要約ハイブリダイゼーションによって標的核酸を検出する際に、標的核酸とその類似配列相補鎖を有する核酸との間のクロスハイブリダイゼーションを効果的に抑制し、かつ、製造ロット間での品質が安定した非特異結合抑制剤、及びそれを用いた核酸のハイブリダイゼーション方法が開示されている。核酸の非特異結合抑制剤は、塩基長が2〜11塩基であって、全塩基配列中のグアニン塩基又はメチル化グアニン塩基の含有率が70%以上である核酸を含む。

Description

本発明は、核酸ハイブリダイゼーションにおける非特異結合を抑制するための抑制剤、当該抑制剤を含むハイブリダイゼーション用試薬、当該抑制剤を用いる核酸のハイブリダイゼーション方法、当該ハイブリダイゼーション工程を含む標的核酸の検出方法に関する。
デオキシリボ核酸(DNA)およびリボ核酸(RNA)は、生体情報を担う核酸であり、DNAはアデニン(dA)、チミン(dT)、シトシン(dC)およびグアニン(dG)を、RNAはアデニン(A)、ウラシル(U)、シトシン(C)およびグアニン(G)を塩基として含む。DNAおよびRNAは、それぞれ相補配列である相補鎖と特異的に結合する性質を有し、その結合親和性および特異性はA−T(またはU)およびC−Gの2種類の特異的結合様式の組合せによって実現される。相補鎖との結合親和性および特異性は、配列に含まれる各塩基種の配列順序、構成比率および結合鎖長、また塩基配列に依存した高次構造などによって規定されるが、さらに外部要因として反応液の温度および反応液中のイオン強度、さらにホルムアミドなどの核酸変性剤の存在有無によっても調節される。この相補鎖との核酸結合はハイブリダイゼーションと呼ばれる。

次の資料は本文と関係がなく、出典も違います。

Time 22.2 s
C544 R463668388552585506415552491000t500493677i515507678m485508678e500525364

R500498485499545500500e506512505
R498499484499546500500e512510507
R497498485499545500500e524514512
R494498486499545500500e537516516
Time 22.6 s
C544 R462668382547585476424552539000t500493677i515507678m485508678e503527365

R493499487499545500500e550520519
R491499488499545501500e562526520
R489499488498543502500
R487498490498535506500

近年、各種の生体試料において特定の核酸を標的核酸としてその発現量を測定することにより、疾患の発症予測や診断を行う研究がなされている。例えば、ヒトでは総遺伝子が26000以上も存在すると報告されている。また、近年では、非翻訳RNAとして短鎖核酸であるマイクロRNAにも注目されており、ヒトでは2600種以上のマイクロRNAが存在すると報告されている。特に、マイクロRNAは、1種類の配列が最大100種類超の遺伝子発現量を調節するなど、ヒトなどの高等生物の遺伝子発現調節においてFine−Tuningを担う重要なプレーヤーであるとの認識が高まっており、疾患との関連が精力的に研究されている。これら膨大な候補遺伝子の中から、疾患に関連する遺伝子を探索することは容易ではない。その目的のために多用されている技術として、核酸アレイ(DNAマイクロアレイまたはDNAチップとも呼ばれる。)を用いた網羅的遺伝子発現探索が挙げられる。

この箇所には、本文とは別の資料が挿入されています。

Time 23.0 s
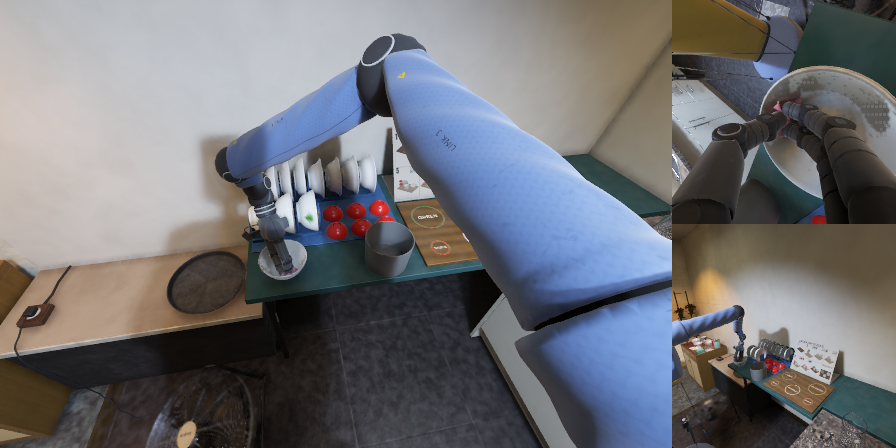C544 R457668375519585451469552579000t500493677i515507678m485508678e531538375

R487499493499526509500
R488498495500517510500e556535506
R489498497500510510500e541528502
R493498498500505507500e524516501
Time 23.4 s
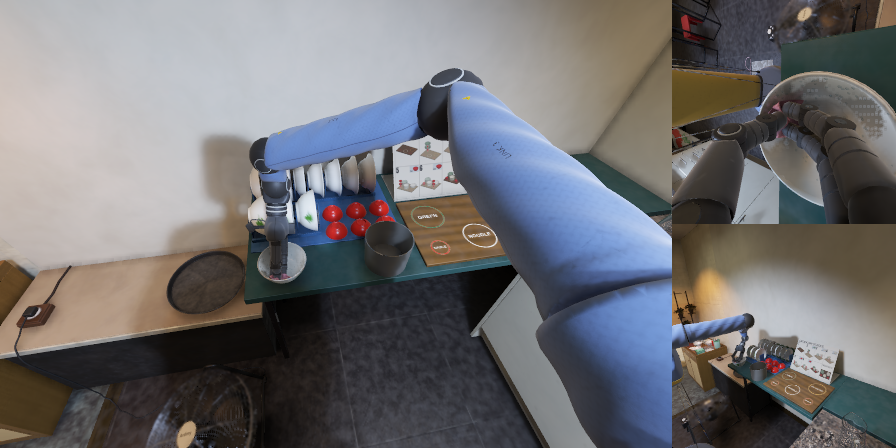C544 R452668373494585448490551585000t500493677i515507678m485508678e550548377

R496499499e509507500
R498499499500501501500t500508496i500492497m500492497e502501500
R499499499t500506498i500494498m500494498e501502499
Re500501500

核酸アレイは、支持体となる基板上に多数の標的核酸に対する相補的塩基配列を有する核酸プローブが固定化されており、生体試料から抽出された試料中の標的核酸を予め蛍光物質等の標識分子で標識しておき、核酸アレイにアプライし、標的核酸と核酸プローブの間でハイブリダイゼーションさせることにより、標的核酸の発現量を、形成された核酸複合体の蛍光シグナルとして検出することができる。核酸アレイにおいて標的核酸と相補鎖の間の結合親和性および特異性を調節する方法として、前述の通りハイブリダイゼーションの反応温度の変更や、ハイブリダイゼーション溶液の組成変更が行われる。特にハイブリダイゼーション溶液の組成は当業者ごとに最適化されており、核酸アレイにおいて特異的な核酸検出を行うためには必須の技術である。

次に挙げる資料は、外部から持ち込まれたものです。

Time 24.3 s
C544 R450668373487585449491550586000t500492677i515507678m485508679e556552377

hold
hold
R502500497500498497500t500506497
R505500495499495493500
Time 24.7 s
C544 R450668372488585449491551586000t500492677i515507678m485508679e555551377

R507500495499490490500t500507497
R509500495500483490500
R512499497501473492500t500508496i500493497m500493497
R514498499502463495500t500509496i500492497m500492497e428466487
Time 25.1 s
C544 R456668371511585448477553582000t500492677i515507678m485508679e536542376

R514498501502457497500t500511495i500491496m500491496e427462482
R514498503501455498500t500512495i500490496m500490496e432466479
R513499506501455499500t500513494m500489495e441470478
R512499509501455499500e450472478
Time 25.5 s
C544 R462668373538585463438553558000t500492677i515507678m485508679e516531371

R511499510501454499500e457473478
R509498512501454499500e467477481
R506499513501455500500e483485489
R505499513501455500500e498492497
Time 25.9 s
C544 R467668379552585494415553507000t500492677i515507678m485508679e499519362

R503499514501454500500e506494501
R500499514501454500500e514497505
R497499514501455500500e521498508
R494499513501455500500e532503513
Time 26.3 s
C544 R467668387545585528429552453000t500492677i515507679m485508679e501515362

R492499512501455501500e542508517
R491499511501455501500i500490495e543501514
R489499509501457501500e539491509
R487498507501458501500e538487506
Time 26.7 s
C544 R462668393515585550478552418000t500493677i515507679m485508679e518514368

しかし、一般的な核酸アレイは、ガラス基板上に相補鎖プローブが固定化されているが、ガラスは核酸をその配列非特異的に吸着結合する性質を有する。そのため、ガラス基板上に標的核酸が吸着してしまい、その結果、バックグラウンドシグナルの増加をもたらす。標的核酸のシグナル値が低い場合には、高バックグラウンドのために検出が困難となる。
また、核酸アレイ等を用いて標的核酸を検出しようとする場合、標的核酸とこれと類似する配列の相補鎖を有する核酸との間でクロスハイブリダイゼーションが生じることがある。その場合、標的核酸のシグナル値に比してクロスハイブリダイズした標的核酸のシグナル値が相対的に高くなり、標的核酸の発現量の検出が困難となるおそれがある。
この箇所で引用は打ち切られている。